Born in Chiba. After working for a publishing IT company, she has been in her current position since 2011, mainly coordinating and planning exhibitions, events and workshops at AIT. For the Go-Betweens: The World Seen Through Children/Children’s Caption Project (2014, organized by Mori Art Museum), the planning of which was supported by AIT, she was involved in the school program and workshop for children.
She was in charge of Gina Buenfeld’s ‘At the Still Point of a Turning World’ (2014), a joint project between AIT and Camden Arts Centre, and ‘The BAR vol. 8 Today of Yesterday’ exhibition (2015, Yamamoto Gendai). Member of AIT’s dear Me project. Organises programmes that proactively engage diverse children.
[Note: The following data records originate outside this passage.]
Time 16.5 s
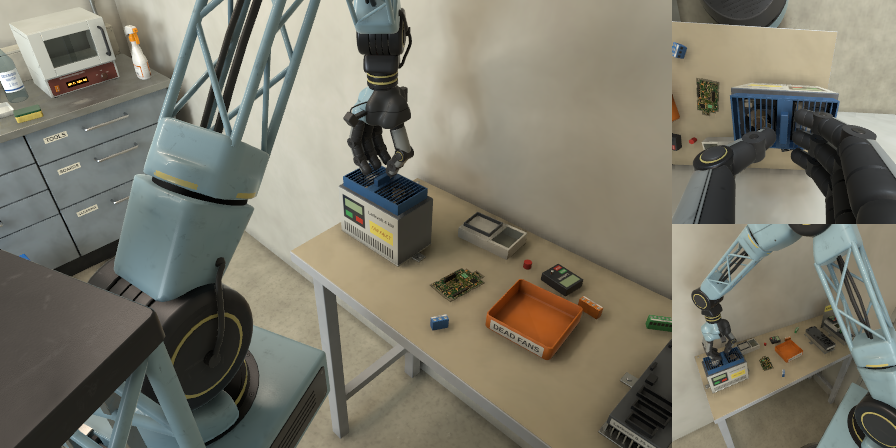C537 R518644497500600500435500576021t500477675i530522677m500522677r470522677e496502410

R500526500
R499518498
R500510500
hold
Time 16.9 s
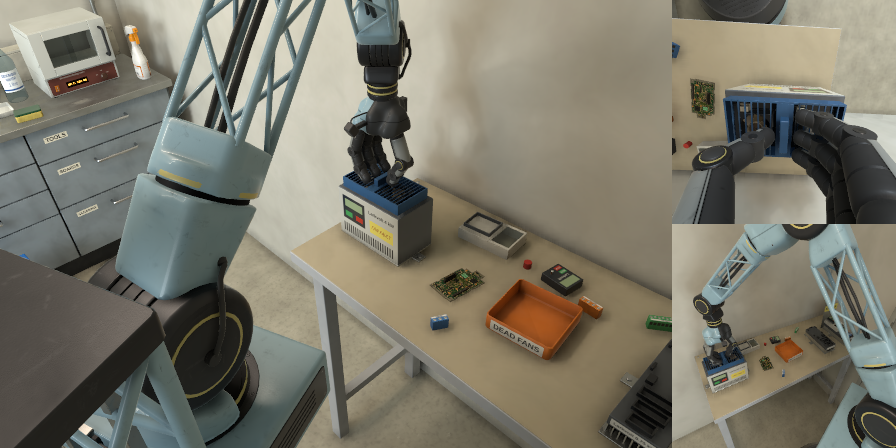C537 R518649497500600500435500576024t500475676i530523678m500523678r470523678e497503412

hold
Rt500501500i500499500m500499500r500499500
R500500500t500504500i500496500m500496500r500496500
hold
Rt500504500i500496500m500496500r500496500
Her personal activities include cultural activities with children, atelier with children with disabilities, participation in beekeeping groups, and co-ordination of art activities at welfare institutions.
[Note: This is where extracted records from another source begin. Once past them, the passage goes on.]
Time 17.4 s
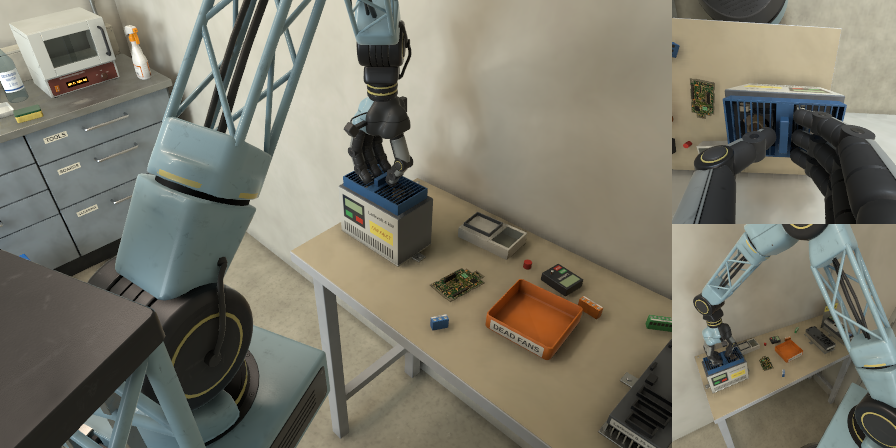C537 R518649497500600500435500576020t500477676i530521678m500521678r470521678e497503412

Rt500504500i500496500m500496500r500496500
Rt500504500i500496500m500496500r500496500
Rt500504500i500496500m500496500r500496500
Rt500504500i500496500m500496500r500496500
Collective Amazements Troupe [CAT]

Collective Amazements Troupe [CAT] is a new project launched in 2022, as a collaboration between Museum of the Mind, atelier A and dear Me (by AIT). ‘Collective Amusements’ mean surprises (in an extremely positive sense) experienced collectively, and ‘Troupe’ means a group of independent expressionists. The aim of the project is to enable diverse people to meet through their curiosity for each other, and together, create a space in which each can express themselves.

atelier A

Painting classes mainly for children with Down’s syndrome and autism. Started by Tetsu and Yoko Akaogi, it has been held once a month in Shibuya, Tokyo, since 2003. Staff members involved in design and art work together to create an environment where children can have fun and create together. The aim is to provide a place where children and staff can inspire each other, develop friendships and make new discoveries in their own way, in an open environment where they can experience encounters with many people, regardless of age or disability.
website

Museum of the Mind
The Museum of the Mind in the Netherlands is straddling the boundaries between healthcare, art and science. The museum is recognised for the recent redevelopment  which represents a breakthrough in humanising not just medical museums, but museums in general. The institution also offers a social model of museums. The message of the Museum of the Mind is that museums can go beyond mental health programmes for small groups and contribute much more. They can help create a healthier society, through embodying a humane, caring and respectful attitude to humanity in every aspect of their work. The Museum of the Mind stands out as a centre of excellence in this field, in terms of its governance scheme, with links to national mental health foundations and agencies, its content and conceptual exhibition making, its contemporary relevance both for its personnel and its diverse audiences. The Museum of the Mind is a uniquely humane, interactive, empowering, activist museum based on a ground-breaking project that develops the museum concept as school of life with a very open mind, and does so within a building that carries a heavy past with multiple layers of memory of illness but also of great resilience.” (jury EMYA).
website

dear Me (by AIT)

dear Me is a project initiated by AIT in 2016 to connect children and young people from different backgrounds with the idea of art and the expression of artists to imagine a better future.
It organises and implements workshops and events to share a free world and diverse values. The programme includes an ‘Art Appreciation Programme’ in which children and young people encounter live expression, ‘Creative Workshops’ with national and international artists and experts, lectures that cross art and care, and a programme in which the voices of those involved are transmitted through expression. The programme also creates opportunities to experience the expansion of the world and the connection with society.
website

About Arts Initiative Tokyo [AIT]
AIT is a non-profit organization founded in 2001 by six art curators and managers with the aim of creating a platform for learning, dialogue, and thinking open to anyone interested in contemporary art.